Eccezion fatta per l’arte contemporanea, vi sarà capitato di notare che in tutta la restante parte della storia dell’arte non sono presenti artiste, o se lo sono, compaiono in misura microscopica. Come per tutti i mestieri e le attività che si svolgono fuori dalle mura domestiche, per lunghissimo tempo le donne, oppresse dal sistema patriarcale, sono state escluse dal mondo dell’arte: anche quando imparavano una tecnica artistica, era comunque per loro interdetta la possibilità di essere artiste professioniste, e i loro lavori restavano sconosciuti. Questo ci mette di fronte a un vastissimo periodo artistico, dall’antichità fino quasi al novecento, che soffre una gravissima mutilazione dovuta a un sistema di prevaricazione di un genere sull’altro.
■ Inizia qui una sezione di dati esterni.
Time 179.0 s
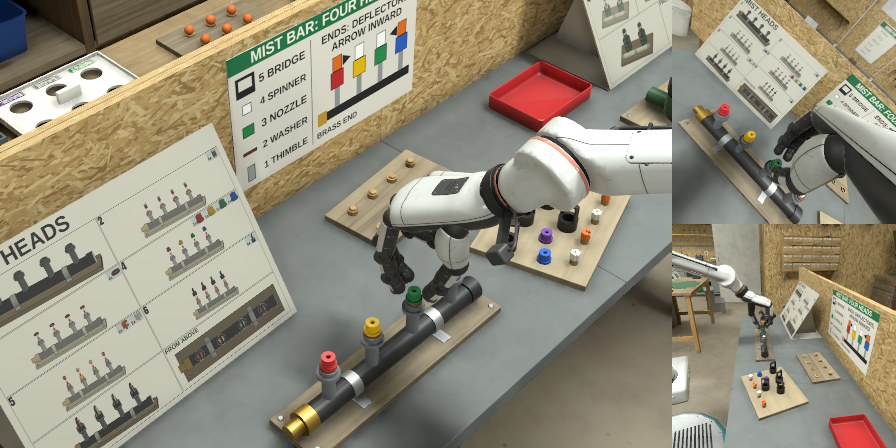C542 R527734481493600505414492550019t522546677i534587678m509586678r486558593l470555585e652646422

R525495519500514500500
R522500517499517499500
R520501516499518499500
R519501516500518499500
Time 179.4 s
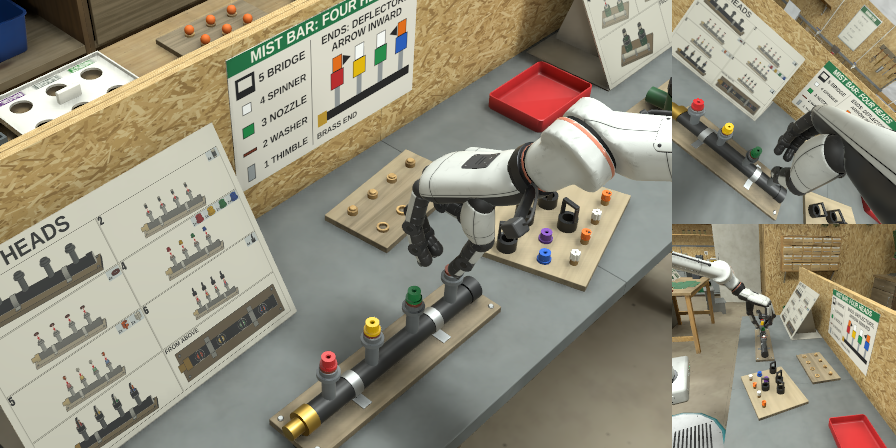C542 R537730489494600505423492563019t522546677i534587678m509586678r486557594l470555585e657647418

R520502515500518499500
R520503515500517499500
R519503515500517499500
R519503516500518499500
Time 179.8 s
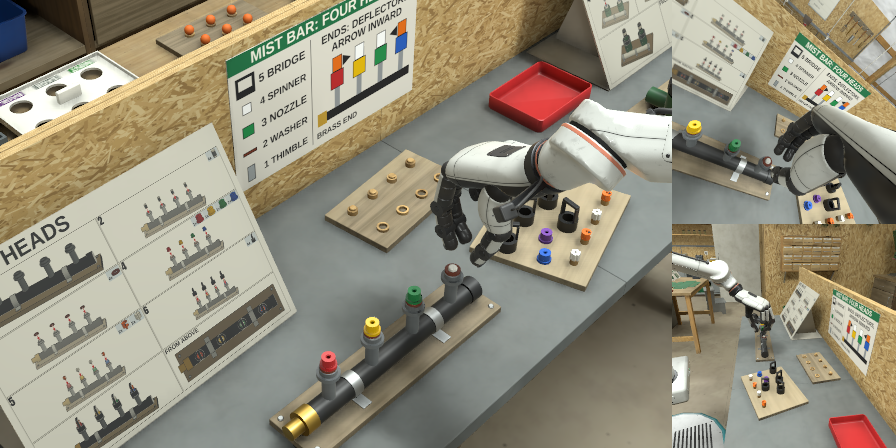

Abbiamo perso nei meandri del tempo migliaia di nomi, di storie, di opere che avrebbero potuto essere e che non sono stati.

La nostra stessa concezione di arte, quello che sappiamo, quello che è scritto nei libri, quello che è conservato nei musei delinea di questo campo dell’umana esperienza (non meno che di molti altri) un’immagine monca, irrimediabilmente parziale, tremendamente alterata, e soprattutto impossibile da integrare. Ne sia dimostrazione il fatto che non appena le donne hanno modo, in età contemporanea, di accedere a pieno titolo all’esperienza artistica, la storia dell’arte si popola di nomi femminili.

Il nostro intento qui è di raccontarvi la storia di alcune splendide artiste il cui nome è giunto fino a noi, e delle quali in tempi purtroppo solo recenti si è tentato di ricostruire storia e carriera. 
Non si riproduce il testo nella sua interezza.